I’m now calling this approach feedbackmaxxing, because that’s how we talk these days apparently.
Feedbackmaxxing is maximising feedback frequency while minimising feedback latency across the entire software development system
This is about two variables we can control in our development process:
- Batch Size – how many decisions need feedback (e.g., from testing, from code review, from users) at a time?
- Feedback Frequency– how often do we get that feedback?
The bigger the batches, the longer it takes to get feedback. The smaller the batches, the sooner we learn what works and what doesn’t.
The smart players work in small batches – they solve one problem at a time – and engineer their feedback loops to be very fast.
Software development cycles are loops within loops. We have that outer loop – will a reminder to reorder a prescription reduce missed doses? And we have the inner loop – did that change I just made to the code work? Did it break anything that was depending on it?
The smart players know something about how to optimise nested loops, too. They know that to speed up the outer loop – the real-world user feedback from working releases – you focus your attention on the innermost loop.
How long does it take to build and test the software? If the answer is an hour, you have a big problem. Your choices are not great – you can either test one change at a time, and spend most of your day waiting for feedback. Or- and this is the most popular choice – you make a lot of changes, and then test them, in the mistaken belief this will save you time. “I’m too busy building on top of broken code for testing!”
The other systemic effect that large batches has is – because they take longer to get feedback on (reviewing a 5-line diff vs. a 500-line diff, for example) – changes tend to end up sitting in queues waiting their turn.
Make the batches bigger, the queues get larger, and delays get longer. The more decisions we make before testing them, the slower we get overall.
The evidence at this point is overwhelming that AI code generation speeds developers up, but slows teams down. We’ve been maxxing the wrong thing.
Large Language Models can make a lot of decisions – e.g., a lot of changes to our code – very, very quickly. It comes as no surprise that data from studying work queues across thousands of teams shows diffs getting bigger and bigger, queues getting large and larger, and lead times for getting changes into production getting longer and longer.
In the most meaningful sense, feedback latency isn’t the time elapsed after a decision’s been made before we get feedback, but the number of subsequent decisions made that are a consequence of it – how many miles did we carry on down that road. Lightning fast code generation doesn’t help us here. If anything, it probably makes latency worse – we’re much further down potentially the wrong road driving a Maserati than if we’d walked.
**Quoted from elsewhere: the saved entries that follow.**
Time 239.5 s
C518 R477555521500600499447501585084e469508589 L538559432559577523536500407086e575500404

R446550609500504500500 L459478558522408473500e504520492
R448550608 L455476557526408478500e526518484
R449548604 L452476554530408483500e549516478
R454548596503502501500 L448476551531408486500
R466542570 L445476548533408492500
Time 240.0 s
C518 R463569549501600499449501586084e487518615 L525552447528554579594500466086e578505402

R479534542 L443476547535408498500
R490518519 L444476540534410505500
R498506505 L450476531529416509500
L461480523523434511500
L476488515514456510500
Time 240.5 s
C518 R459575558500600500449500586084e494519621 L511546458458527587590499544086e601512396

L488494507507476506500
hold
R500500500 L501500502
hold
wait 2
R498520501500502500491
“Ah, but Jason, we can just get the agent to regenerate the software again from the original specs.” U-huh? Tell me you’ve never tried that on anything non-trivial without telling me you’ve never tried that on anything non-trivial.
“Aha! But we can just get the agent to make the changes we need.” This is where the peak-end rule bites on the backside. Ask users, for example, for feedback on a single design choice, and you’ll get specific, meaningful, useful thoughts. Ask them for feedback on 50 choices, and they’ll talk about the one or two things that stood out, and the last thing they saw. (See also: code reviews – “Looks good to me”).
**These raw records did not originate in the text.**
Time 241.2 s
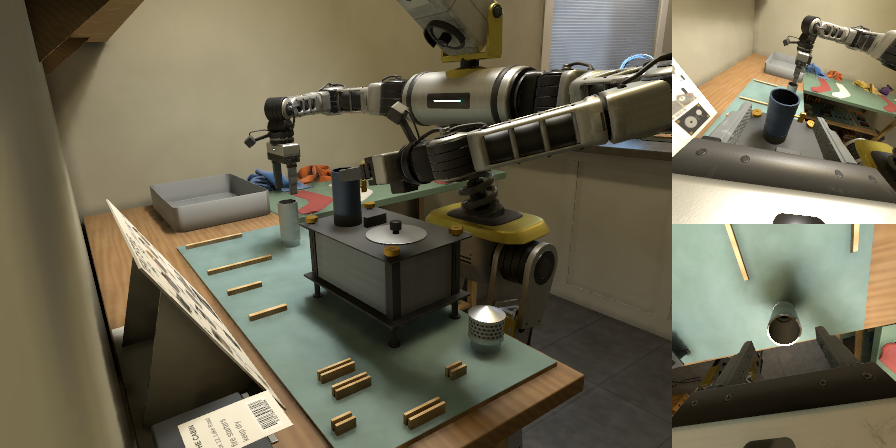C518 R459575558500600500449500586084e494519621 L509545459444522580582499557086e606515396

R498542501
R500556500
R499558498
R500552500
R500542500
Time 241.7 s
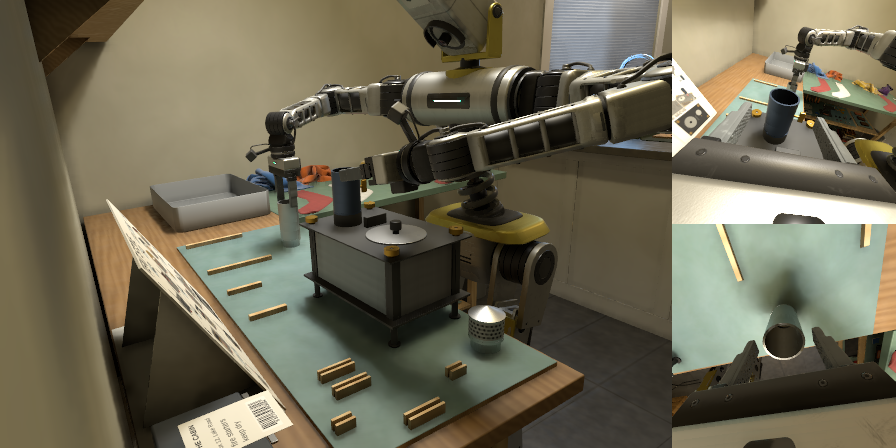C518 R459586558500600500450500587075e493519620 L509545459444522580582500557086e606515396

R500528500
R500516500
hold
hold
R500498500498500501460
And then there’s the established fact that LLMs are good at generating code that they’re bad at modifying later. And the more complex the code base is, the worse they get. I wish you the best of luck with that!
You are drinking from a code-generating firehose, and it’s getting out of control.
The answer to your AI-generated woes is feedbackmaxxing. Ask one question at a time. Get an answer as soon as possible. Test continuously. Review continuously. Integrate continuously. Get real-world feedback continuously.
A lot of people struggle to picture what that looks like.
Once you’ve seen it, though, your journey to Feedbackmaxxville (twinned with Gas Town) can begin.